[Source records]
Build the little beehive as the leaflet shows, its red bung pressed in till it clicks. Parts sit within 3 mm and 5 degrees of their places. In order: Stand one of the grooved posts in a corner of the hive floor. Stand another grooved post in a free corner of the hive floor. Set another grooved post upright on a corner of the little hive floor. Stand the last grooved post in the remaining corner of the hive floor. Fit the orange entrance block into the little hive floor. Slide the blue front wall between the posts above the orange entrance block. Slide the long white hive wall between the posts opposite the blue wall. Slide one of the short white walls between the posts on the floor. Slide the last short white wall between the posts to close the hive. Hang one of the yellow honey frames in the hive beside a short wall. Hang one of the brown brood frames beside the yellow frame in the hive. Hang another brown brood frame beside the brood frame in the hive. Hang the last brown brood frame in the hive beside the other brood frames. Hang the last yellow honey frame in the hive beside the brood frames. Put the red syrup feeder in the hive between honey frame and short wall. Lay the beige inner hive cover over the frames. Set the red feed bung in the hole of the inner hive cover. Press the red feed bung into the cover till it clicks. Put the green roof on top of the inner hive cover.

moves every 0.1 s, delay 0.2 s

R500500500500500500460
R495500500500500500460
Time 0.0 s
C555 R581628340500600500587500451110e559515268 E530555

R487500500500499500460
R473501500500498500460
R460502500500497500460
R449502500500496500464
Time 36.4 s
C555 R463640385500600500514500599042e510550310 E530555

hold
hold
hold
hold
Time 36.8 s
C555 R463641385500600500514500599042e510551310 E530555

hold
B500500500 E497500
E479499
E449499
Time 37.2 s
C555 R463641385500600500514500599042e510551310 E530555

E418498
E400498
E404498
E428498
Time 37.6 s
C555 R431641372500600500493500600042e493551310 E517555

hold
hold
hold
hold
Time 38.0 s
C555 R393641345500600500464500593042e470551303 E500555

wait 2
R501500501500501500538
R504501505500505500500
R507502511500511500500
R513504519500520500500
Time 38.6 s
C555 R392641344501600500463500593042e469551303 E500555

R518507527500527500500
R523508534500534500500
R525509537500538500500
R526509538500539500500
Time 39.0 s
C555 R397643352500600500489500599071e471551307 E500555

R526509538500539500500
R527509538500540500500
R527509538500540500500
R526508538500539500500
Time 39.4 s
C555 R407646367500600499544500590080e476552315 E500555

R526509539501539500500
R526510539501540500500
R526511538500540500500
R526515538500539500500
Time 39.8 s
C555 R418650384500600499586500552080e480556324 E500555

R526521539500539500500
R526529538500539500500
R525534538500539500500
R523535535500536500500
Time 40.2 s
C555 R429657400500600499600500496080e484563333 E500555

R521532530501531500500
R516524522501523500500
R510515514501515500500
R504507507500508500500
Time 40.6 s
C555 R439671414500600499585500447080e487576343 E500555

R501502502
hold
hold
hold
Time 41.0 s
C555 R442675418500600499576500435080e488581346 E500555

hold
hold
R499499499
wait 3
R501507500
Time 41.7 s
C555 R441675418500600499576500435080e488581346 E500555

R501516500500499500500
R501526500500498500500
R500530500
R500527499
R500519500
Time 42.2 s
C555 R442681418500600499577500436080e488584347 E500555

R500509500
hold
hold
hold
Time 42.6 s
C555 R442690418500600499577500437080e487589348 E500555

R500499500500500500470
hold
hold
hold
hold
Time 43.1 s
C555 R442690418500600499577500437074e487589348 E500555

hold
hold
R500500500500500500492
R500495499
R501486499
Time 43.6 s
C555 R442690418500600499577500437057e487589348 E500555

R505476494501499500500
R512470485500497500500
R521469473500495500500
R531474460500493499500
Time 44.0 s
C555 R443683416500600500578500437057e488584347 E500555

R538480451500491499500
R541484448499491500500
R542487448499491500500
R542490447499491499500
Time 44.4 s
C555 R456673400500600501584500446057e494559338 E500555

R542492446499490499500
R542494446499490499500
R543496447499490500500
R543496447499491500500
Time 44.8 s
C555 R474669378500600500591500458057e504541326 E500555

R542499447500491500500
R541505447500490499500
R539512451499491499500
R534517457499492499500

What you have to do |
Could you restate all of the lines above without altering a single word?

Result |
Build the little beehive as the leaflet shows, its red bung pressed in till it clicks. Parts sit within 3 mm and 5 degrees of their places. In order: Stand one of the grooved posts in a corner of the hive floor. Stand another grooved post in a free corner of the hive floor. Set another grooved post upright on a corner of the little hive floor. Stand the last grooved post in the remaining corner of the hive floor. Fit the orange entrance block into the little hive floor. Slide the blue front wall between the posts above the orange entrance block. Slide the long white hive wall between the posts opposite the blue wall. Slide one of the short white walls between the posts on the floor. Slide the last short white wall between the posts to close the hive. Hang one of the yellow honey frames in the hive beside a short wall. Hang one of the brown brood frames beside the yellow frame in the hive. Hang another brown brood frame beside the brood frame in the hive. Hang the last brown brood frame in the hive beside the other brood frames. Hang the last yellow honey frame in the hive beside the brood frames. Put the red syrup feeder in the hive between honey frame and short wall. Lay the beige inner hive cover over the frames. Set the red feed bung in the hole of the inner hive cover. Press the red feed bung into the cover till it clicks. Put the green roof on top of the inner hive cover.

moves every 0.1 s, delay 0.2 s

R500500500500500500460
R495500500500500500460
Time 0.0 s
C555 R581628340500600500587500451110e559515268 E530555

R487500500500499500460
R473501500500498500460
R460502500500497500460
R449502500500496500464
Time 36.4 s
C555 R463640385500600500514500599042e510550310 E530555

hold
hold
hold
hold
Time 36.8 s
C555 R463641385500600500514500599042e510551310 E530555

hold
B500500500 E497500
E479499
E449499
Time 37.2 s
C555 R463641385500600500514500599042e510551310 E530555

E418498
E400498
E404498
E428498
Time 37.6 s
C555 R431641372500600500493500600042e493551310 E517555

hold
hold
hold
hold
Time 38.0 s
C555 R393641345500600500464500593042e470551303 E500555

wait 2
R501500501500501500538
R504501505500505500500
R507502511500511500500
R513504519500520500500
Time 38.6 s
C555 R392641344501600500463500593042e469551303 E500555

R518507527500527500500
R523508534500534500500
R525509537500538500500
R526509538500539500500
Time 39.0 s
C555 R397643352500600500489500599071e471551307 E500555

R526509538500539500500
R527509538500540500500
R527509538500540500500
R526508538500539500500
Time 39.4 s
C555 R407646367500600499544500590080e476552315 E500555

R526509539501539500500
R526510539501540500500
R526511538500540500500
R526515538500539500500
Time 39.8 s
C555 R418650384500600499586500552080e480556324 E500555

R526521539500539500500
R526529538500539500500
R525534538500539500500
R523535535500536500500
Time 40.2 s
C555 R429657400500600499600500496080e484563333 E500555

R521532530501531500500
R516524522501523500500
R510515514501515500500
R504507507500508500500
Time 40.6 s
C555 R439671414500600499585500447080e487576343 E500555

R501502502
hold
hold
hold
Time 41.0 s
C555 R442675418500600499576500435080e488581346 E500555

hold
hold
R499499499
wait 3
R501507500
Time 41.7 s
C555 R441675418500600499576500435080e488581346 E500555

R501516500500499500500
R501526500500498500500
R500530500
R500527499
R500519500
Time 42.2 s
C555 R442681418500600499577500436080e488584347 E500555

R500509500
hold
hold
hold
Time 42.6 s
C555 R442690418500600499577500437080e487589348 E500555

R500499500500500500470
hold
hold
hold
hold
Time 43.1 s
C555 R442690418500600499577500437074e487589348 E500555

hold
hold
R500500500500500500492
R500495499
R501486499
Time 43.6 s
C555 R442690418500600499577500437057e487589348 E500555

R505476494501499500500
R512470485500497500500
R521469473500495500500
R531474460500493499500
Time 44.0 s
C555 R443683416500600500578500437057e488584347 E500555

R538480451500491499500
R541484448499491500500
R542487448499491500500
R542490447499491499500
Time 44.4 s
C555 R456673400500600501584500446057e494559338 E500555

R542492446499490499500
R542494446499490499500
R543496447499490500500
R543496447499491500500
Time 44.8 s
C555 R474669378500600500591500458057e504541326 E500555

R542499447500491500500
R541505447500490499500
R539512451499491499500
R534517457499492499500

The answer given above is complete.